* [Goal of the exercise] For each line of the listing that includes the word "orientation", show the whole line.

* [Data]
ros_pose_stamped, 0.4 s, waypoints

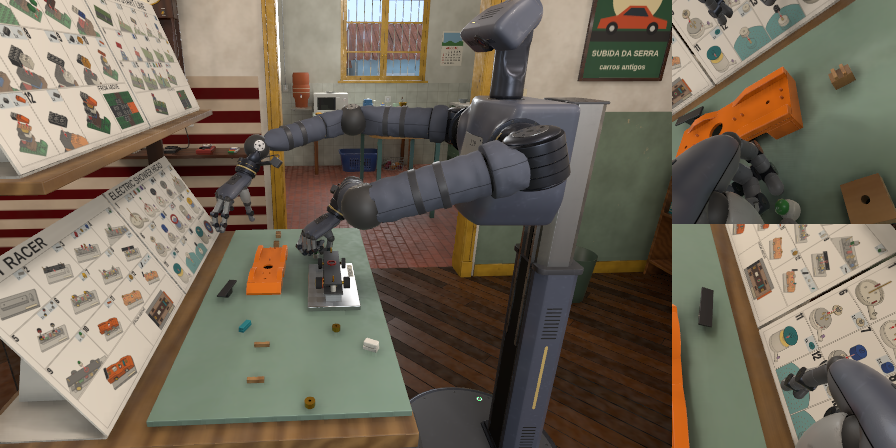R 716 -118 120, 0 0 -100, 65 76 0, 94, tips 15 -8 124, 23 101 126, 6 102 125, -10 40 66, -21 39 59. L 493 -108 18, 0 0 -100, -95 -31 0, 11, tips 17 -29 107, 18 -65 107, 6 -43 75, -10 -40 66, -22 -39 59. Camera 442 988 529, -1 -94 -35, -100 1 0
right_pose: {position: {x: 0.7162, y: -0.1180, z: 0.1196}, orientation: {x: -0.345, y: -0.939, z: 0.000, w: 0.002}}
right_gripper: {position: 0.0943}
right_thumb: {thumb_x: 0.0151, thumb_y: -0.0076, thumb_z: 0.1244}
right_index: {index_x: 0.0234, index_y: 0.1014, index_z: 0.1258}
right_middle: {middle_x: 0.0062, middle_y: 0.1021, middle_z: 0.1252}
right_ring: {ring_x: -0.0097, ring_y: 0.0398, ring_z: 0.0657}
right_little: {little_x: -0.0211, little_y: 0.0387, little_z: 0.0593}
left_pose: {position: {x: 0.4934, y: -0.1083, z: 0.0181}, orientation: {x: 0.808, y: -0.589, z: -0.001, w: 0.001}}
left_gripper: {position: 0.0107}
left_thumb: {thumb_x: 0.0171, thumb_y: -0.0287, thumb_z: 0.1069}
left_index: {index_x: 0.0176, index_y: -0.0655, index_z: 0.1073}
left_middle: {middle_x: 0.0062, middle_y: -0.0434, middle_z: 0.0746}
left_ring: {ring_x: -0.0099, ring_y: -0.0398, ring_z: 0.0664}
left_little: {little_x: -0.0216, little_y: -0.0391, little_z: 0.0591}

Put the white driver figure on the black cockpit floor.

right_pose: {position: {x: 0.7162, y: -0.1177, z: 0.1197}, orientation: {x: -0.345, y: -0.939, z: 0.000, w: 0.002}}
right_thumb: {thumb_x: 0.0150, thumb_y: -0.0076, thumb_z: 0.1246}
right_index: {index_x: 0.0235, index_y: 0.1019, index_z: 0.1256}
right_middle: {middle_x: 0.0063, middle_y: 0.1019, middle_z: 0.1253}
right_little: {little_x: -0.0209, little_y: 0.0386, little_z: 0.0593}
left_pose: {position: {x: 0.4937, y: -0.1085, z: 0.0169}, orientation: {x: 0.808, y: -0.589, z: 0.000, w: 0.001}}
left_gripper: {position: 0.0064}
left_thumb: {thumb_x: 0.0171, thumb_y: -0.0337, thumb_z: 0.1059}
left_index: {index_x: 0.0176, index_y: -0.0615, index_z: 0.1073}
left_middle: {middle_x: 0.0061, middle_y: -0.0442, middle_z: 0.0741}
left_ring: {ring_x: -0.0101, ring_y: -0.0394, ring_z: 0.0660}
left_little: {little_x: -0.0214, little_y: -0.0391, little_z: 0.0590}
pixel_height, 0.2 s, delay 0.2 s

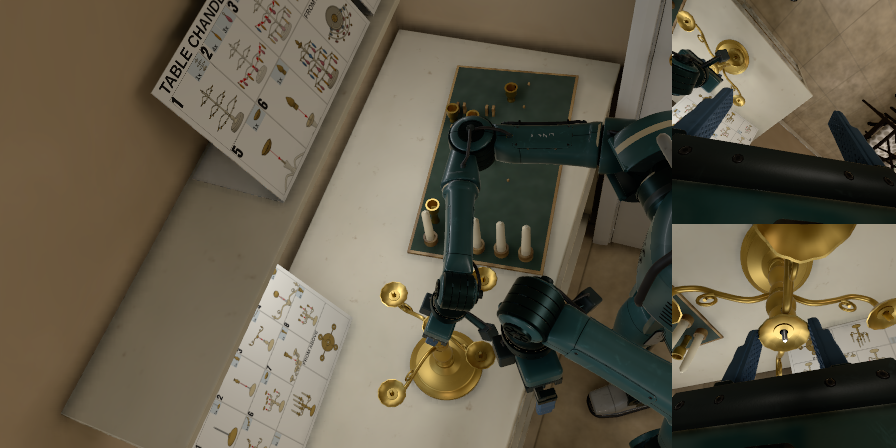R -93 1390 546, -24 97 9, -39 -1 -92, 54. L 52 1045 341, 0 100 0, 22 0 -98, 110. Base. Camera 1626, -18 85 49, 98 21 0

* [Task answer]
right_pose: {position: {x: 0.7162, y: -0.1180, z: 0.1196}, orientation: {x: -0.345, y: -0.939, z: 0.000, w: 0.002}}
left_pose: {position: {x: 0.4934, y: -0.1083, z: 0.0181}, orientation: {x: 0.808, y: -0.589, z: -0.001, w: 0.001}}
right_pose: {position: {x: 0.7162, y: -0.1177, z: 0.1197}, orientation: {x: -0.345, y: -0.939, z: 0.000, w: 0.002}}
left_pose: {position: {x: 0.4937, y: -0.1085, z: 0.0169}, orientation: {x: 0.808, y: -0.589, z: 0.000, w: 0.001}}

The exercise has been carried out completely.